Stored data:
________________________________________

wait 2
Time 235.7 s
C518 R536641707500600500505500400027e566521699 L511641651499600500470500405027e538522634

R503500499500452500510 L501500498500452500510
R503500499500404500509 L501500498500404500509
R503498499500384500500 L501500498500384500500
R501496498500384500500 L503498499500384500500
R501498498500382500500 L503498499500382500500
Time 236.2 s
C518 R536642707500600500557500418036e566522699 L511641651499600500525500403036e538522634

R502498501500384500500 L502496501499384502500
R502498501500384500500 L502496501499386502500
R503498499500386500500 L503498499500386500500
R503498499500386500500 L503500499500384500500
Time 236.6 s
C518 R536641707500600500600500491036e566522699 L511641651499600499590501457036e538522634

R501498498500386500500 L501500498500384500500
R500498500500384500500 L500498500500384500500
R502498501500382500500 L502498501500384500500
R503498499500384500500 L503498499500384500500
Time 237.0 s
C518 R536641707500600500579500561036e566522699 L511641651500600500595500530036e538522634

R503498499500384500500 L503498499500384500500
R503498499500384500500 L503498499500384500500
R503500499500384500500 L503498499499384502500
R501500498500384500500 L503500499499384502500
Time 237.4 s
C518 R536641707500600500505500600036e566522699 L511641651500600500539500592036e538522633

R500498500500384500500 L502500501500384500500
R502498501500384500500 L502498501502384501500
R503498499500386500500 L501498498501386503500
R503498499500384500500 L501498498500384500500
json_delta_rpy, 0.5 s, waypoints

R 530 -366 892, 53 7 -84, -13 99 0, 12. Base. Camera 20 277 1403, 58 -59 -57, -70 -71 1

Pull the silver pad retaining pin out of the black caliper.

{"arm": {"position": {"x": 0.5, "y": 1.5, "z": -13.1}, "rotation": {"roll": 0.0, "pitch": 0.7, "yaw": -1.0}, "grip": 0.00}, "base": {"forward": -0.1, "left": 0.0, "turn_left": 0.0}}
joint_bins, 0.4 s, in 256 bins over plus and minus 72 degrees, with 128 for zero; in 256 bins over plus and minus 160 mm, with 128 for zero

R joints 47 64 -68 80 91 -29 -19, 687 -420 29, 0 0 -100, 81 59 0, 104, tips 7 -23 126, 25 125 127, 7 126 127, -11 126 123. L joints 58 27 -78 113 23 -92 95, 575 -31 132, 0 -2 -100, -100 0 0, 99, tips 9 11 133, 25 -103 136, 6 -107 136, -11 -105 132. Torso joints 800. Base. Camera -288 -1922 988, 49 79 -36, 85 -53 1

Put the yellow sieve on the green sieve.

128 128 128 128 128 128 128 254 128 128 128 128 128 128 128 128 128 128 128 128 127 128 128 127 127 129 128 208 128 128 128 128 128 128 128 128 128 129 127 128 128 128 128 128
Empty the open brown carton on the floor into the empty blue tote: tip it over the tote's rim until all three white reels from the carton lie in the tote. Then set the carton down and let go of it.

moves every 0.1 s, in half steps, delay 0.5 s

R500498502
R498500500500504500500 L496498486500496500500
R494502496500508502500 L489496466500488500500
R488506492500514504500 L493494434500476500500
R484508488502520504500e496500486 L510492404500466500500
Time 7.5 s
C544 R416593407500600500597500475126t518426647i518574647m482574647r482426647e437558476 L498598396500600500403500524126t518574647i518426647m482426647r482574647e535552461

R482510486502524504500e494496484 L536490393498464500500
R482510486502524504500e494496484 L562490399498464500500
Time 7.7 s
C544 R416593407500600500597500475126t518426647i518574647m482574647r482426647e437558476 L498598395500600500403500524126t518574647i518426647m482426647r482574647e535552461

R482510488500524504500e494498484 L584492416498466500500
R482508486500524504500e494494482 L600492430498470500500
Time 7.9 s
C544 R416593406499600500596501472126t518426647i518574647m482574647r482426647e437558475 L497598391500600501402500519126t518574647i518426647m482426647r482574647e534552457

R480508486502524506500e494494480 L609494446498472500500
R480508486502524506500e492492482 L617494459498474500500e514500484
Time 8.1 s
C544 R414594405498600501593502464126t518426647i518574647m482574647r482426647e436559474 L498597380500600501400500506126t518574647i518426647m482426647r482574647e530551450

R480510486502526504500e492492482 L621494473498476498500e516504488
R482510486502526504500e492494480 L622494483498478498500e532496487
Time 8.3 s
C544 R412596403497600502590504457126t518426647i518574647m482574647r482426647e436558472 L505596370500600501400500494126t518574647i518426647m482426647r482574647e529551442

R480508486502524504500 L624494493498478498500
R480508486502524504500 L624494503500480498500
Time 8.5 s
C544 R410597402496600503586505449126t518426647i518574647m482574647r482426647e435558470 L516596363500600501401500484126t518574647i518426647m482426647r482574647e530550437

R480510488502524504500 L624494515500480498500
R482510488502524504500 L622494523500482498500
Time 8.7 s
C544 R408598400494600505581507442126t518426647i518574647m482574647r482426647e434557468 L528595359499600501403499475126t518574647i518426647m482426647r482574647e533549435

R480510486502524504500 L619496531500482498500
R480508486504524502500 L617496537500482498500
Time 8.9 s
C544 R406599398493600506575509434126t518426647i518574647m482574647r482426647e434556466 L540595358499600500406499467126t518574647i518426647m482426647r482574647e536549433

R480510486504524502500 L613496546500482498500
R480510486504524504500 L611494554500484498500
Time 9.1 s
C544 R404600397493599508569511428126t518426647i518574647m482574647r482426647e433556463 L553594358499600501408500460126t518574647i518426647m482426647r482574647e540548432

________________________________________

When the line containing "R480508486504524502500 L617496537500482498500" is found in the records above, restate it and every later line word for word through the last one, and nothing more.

R480508486504524502500 L617496537500482498500
Time 8.9 s
C544 R406599398493600506575509434126t518426647i518574647m482574647r482426647e434556466 L540595358499600500406499467126t518574647i518426647m482426647r482574647e536549433

R480510486504524502500 L613496546500482498500
R480510486504524504500 L611494554500484498500
Time 9.1 s
C544 R404600397493599508569511428126t518426647i518574647m482574647r482426647e433556463 L553594358499600501408500460126t518574647i518426647m482426647r482574647e540548432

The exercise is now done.